生年に関してはよく知られていない。自らは1804年生まれとしていたが、来日した年が20歳そこそこであった為か、2年ほど年齢を多く自称していたとされる。ユダヤ人ハーメルンで生まれた。父親は商人であったが1817年に破産し、1821年に没した。ゲッティンゲン大学で数学と天文学を学んだ。ドクトルと呼ばれることもあったが、学位を得た証拠はない。1824年にビュルゲルはインドネシアバタヴィアに移住し、1825年1月14日に薬剤師の資格を得た。

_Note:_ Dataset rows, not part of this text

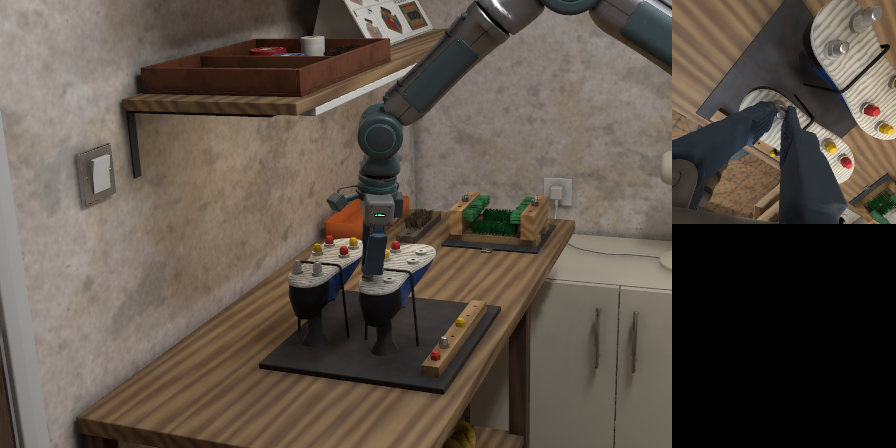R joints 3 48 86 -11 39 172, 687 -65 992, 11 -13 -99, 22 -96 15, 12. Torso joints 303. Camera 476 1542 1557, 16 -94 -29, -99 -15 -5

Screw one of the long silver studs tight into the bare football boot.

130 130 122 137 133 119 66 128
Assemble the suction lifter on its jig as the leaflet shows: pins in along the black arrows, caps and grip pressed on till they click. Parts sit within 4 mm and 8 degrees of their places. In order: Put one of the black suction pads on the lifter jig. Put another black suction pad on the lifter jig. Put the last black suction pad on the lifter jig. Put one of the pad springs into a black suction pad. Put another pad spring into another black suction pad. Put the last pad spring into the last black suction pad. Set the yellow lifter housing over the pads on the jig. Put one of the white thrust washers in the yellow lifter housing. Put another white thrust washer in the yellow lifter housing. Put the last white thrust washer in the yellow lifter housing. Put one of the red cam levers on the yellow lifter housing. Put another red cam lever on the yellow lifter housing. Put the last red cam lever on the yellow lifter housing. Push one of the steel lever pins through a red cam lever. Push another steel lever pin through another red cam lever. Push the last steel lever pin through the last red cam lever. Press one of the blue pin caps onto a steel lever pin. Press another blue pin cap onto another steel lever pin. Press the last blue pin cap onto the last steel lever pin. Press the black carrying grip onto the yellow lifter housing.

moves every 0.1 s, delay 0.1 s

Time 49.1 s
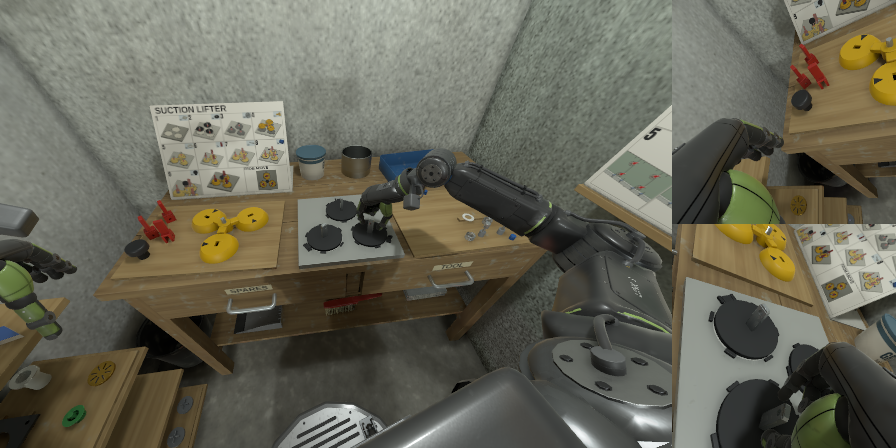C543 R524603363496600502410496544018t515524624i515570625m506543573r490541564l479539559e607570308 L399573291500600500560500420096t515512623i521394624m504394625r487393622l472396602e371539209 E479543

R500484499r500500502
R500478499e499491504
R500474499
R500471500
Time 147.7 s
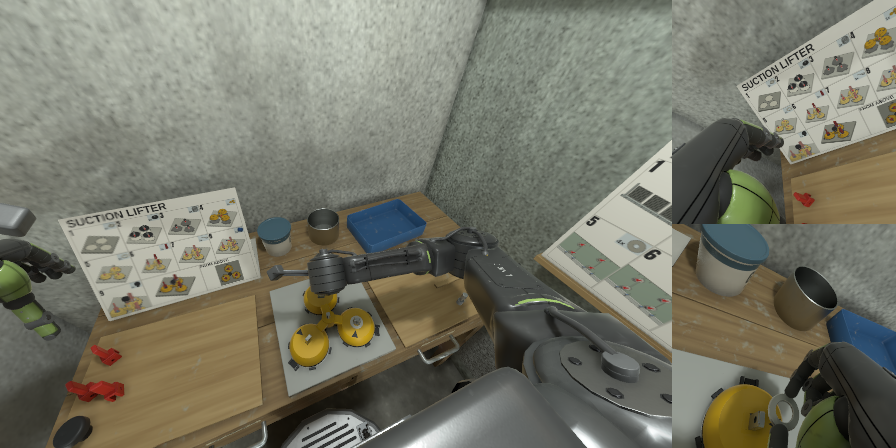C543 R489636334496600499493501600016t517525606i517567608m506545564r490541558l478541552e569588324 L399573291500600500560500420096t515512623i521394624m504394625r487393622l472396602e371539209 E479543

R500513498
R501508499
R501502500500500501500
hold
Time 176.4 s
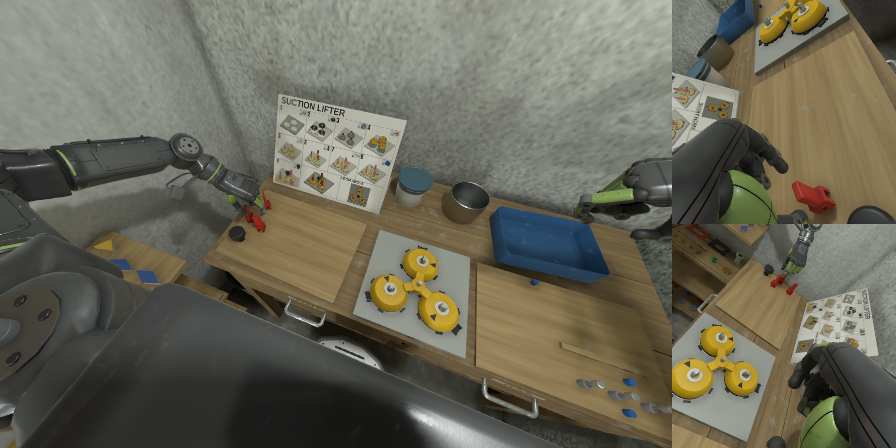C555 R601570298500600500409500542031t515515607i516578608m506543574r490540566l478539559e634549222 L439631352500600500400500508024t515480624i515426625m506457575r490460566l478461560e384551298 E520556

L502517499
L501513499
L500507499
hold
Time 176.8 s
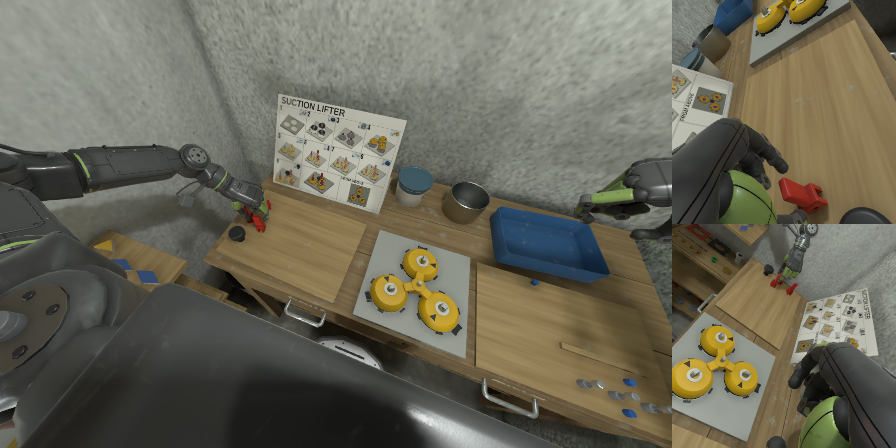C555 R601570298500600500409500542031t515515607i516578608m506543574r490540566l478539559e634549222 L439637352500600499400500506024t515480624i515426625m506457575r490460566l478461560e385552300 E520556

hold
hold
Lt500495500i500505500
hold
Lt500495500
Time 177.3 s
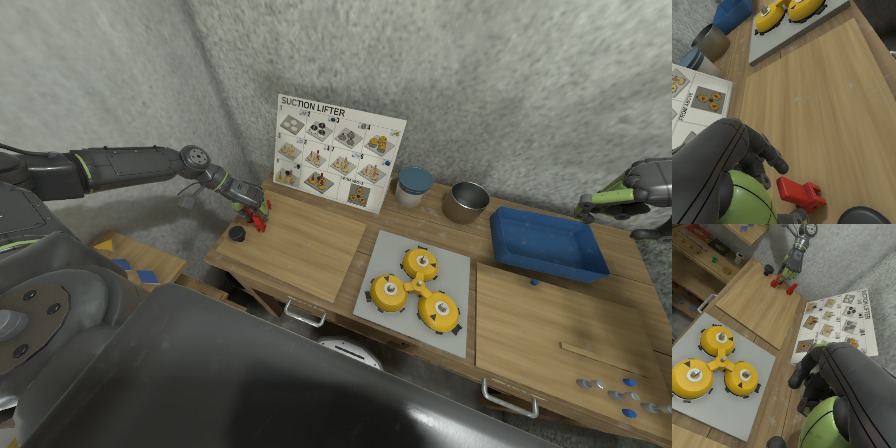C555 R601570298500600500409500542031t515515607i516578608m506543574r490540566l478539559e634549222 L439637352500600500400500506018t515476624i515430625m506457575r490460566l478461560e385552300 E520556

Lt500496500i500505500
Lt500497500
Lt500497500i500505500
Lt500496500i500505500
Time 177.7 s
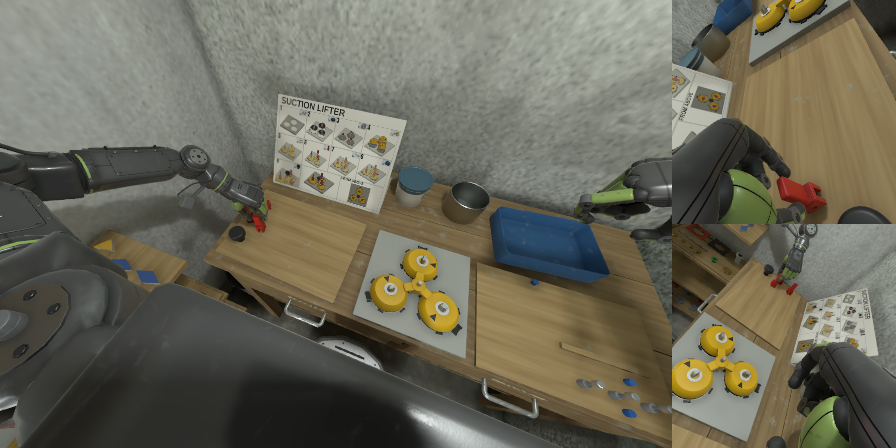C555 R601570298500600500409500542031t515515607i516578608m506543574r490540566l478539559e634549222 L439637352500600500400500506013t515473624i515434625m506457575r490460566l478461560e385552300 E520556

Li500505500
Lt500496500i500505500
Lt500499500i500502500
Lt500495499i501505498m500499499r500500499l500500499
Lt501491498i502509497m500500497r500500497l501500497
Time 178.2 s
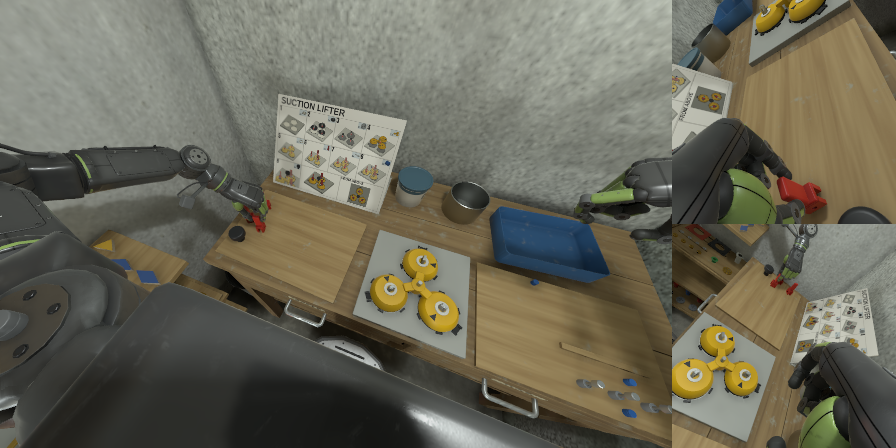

1825年6月14日に長崎の出島に滞在するシーボルトの博物学の助手としてオランダ政府に雇われ、7月1日に日本に出発した。長崎では化学分析や生物研究を行い、シーボルトの助手として出島をでて往診するシーボルトと同道し、1826年のシーボルトの江戸参府にも同道した。1828年にシーボルトが帰国すると集められた日本の動植物標本はビュルゲルに託され、ビュルゲルは1829年に離日し、ジャワ経由でそれらの標本をヨーロッパに送った[1]。これらの資料は日本の動植物に関する著作の資料となり、植物はライデン植物園など各地の植物園に移植された。

1832年か1833年にオランダ領インドネシアの自然史研究委員会に加えられ、1833年の6月から12月の間、スマトラ島の調査を行った。この間 アナイの谷を通る道の計画を立て、この道は眺望のよさで現在は観光名所になっている。この道の実現でオランダから勲章を受勲した。1833年に結婚し、1834年に再来日し長崎に滞在した。1835年7月1日、日本での職を解かれた。

1840年から1年間、ヨーロッパを旅した後、1842年からジャワに住み、1843年に公職を退いた。オランダの保険会社、鉱業会社で働いた後、砂糖会社の共同経営者を務めた。